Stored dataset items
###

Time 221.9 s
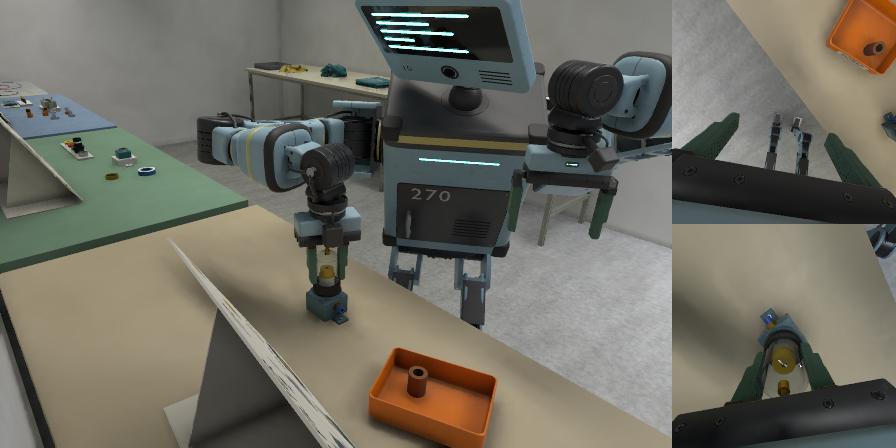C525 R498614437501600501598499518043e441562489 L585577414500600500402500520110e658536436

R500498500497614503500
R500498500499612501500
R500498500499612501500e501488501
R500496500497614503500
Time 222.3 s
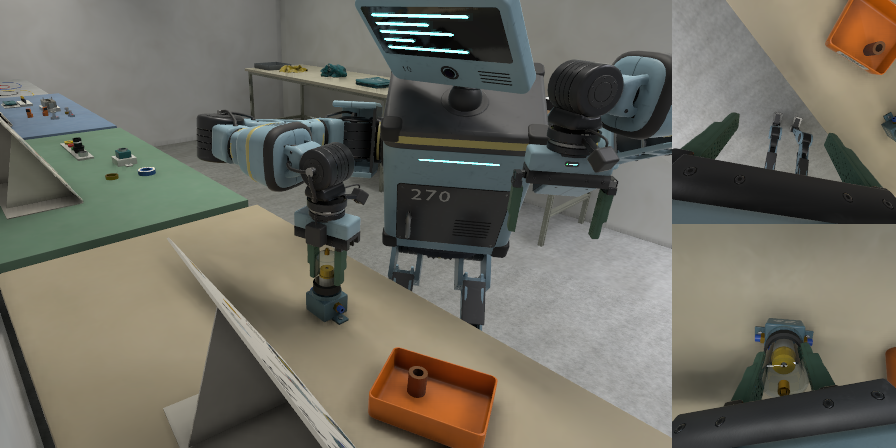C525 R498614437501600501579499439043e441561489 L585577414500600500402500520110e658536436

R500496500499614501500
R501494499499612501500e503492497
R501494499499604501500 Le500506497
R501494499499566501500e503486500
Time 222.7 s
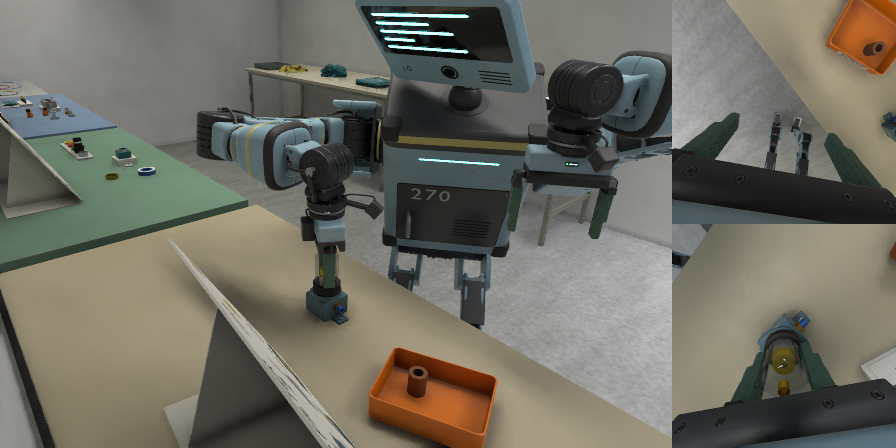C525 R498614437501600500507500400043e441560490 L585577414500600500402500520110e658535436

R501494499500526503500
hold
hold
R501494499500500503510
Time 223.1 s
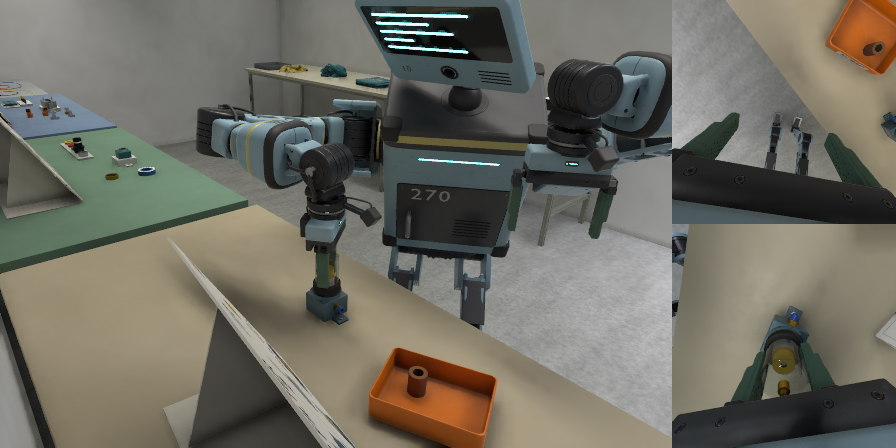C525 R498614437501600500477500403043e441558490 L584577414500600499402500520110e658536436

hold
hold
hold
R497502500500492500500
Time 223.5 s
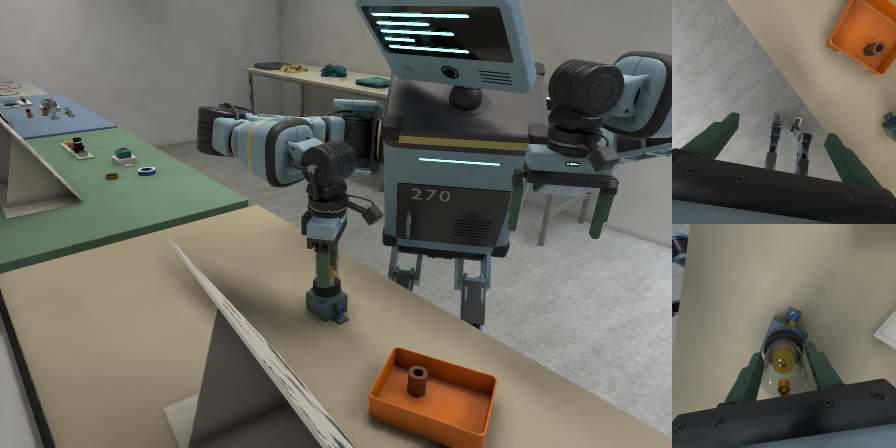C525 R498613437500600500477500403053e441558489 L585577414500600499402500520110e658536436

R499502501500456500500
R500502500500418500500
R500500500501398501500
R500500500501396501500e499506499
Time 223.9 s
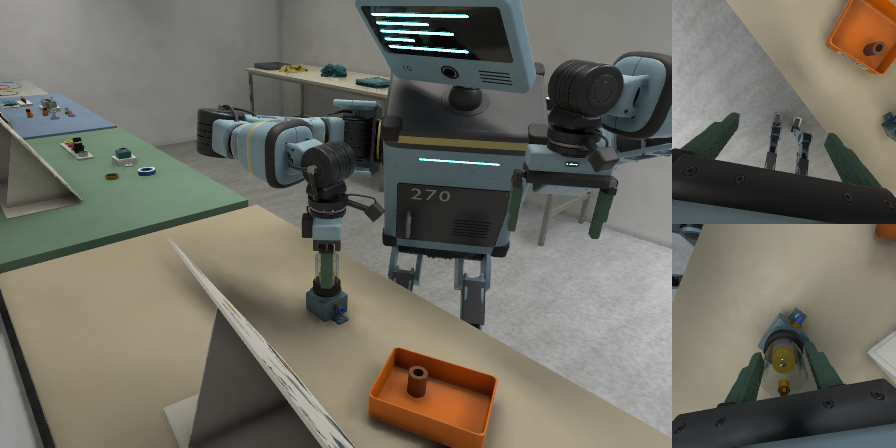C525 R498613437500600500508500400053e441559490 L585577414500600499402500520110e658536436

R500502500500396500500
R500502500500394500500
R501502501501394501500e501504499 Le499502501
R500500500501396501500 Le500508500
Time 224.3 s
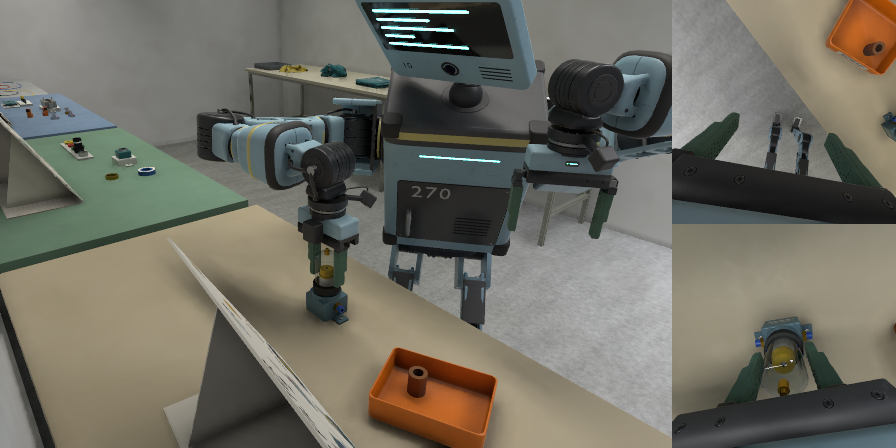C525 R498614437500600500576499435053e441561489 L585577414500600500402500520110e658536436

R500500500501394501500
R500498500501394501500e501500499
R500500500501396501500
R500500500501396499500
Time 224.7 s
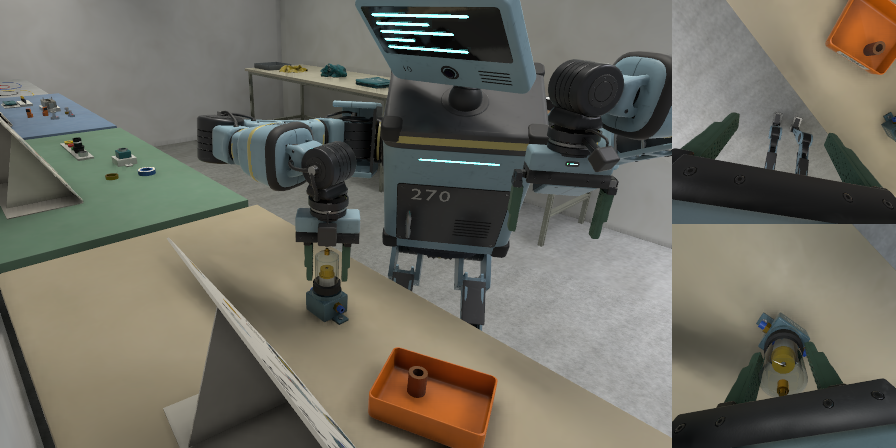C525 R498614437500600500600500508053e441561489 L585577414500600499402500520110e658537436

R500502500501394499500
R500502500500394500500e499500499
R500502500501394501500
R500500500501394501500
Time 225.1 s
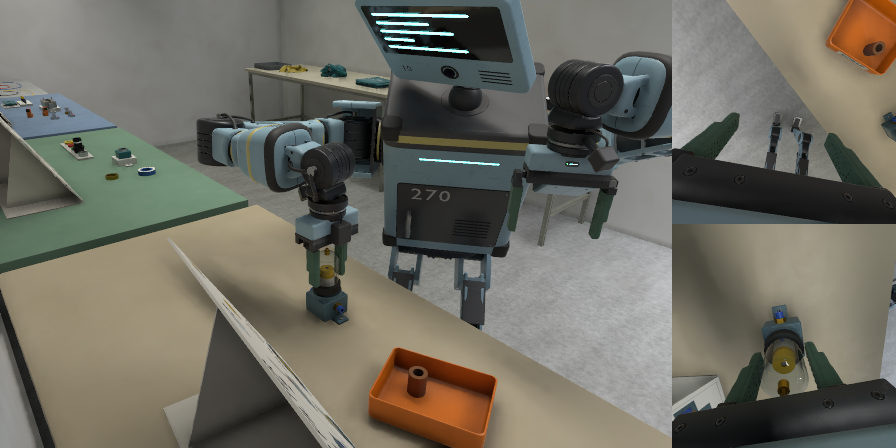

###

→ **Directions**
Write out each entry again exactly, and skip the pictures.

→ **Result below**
Time 221.9 s
C525 R498614437501600501598499518043e441562489 L585577414500600500402500520110e658536436

R500498500497614503500
R500498500499612501500
R500498500499612501500e501488501
R500496500497614503500
Time 222.3 s
C525 R498614437501600501579499439043e441561489 L585577414500600500402500520110e658536436

R500496500499614501500
R501494499499612501500e503492497
R501494499499604501500 Le500506497
R501494499499566501500e503486500
Time 222.7 s
C525 R498614437501600500507500400043e441560490 L585577414500600500402500520110e658535436

R501494499500526503500
hold
hold
R501494499500500503510
Time 223.1 s
C525 R498614437501600500477500403043e441558490 L584577414500600499402500520110e658536436

hold
hold
hold
R497502500500492500500
Time 223.5 s
C525 R498613437500600500477500403053e441558489 L585577414500600499402500520110e658536436

R499502501500456500500
R500502500500418500500
R500500500501398501500
R500500500501396501500e499506499
Time 223.9 s
C525 R498613437500600500508500400053e441559490 L585577414500600499402500520110e658536436

R500502500500396500500
R500502500500394500500
R501502501501394501500e501504499 Le499502501
R500500500501396501500 Le500508500
Time 224.3 s
C525 R498614437500600500576499435053e441561489 L585577414500600500402500520110e658536436

R500500500501394501500
R500498500501394501500e501500499
R500500500501396501500
R500500500501396499500
Time 224.7 s
C525 R498614437500600500600500508053e441561489 L585577414500600499402500520110e658537436

R500502500501394499500
R500502500500394500500e499500499
R500502500501394501500
R500500500501394501500
Time 225.1 s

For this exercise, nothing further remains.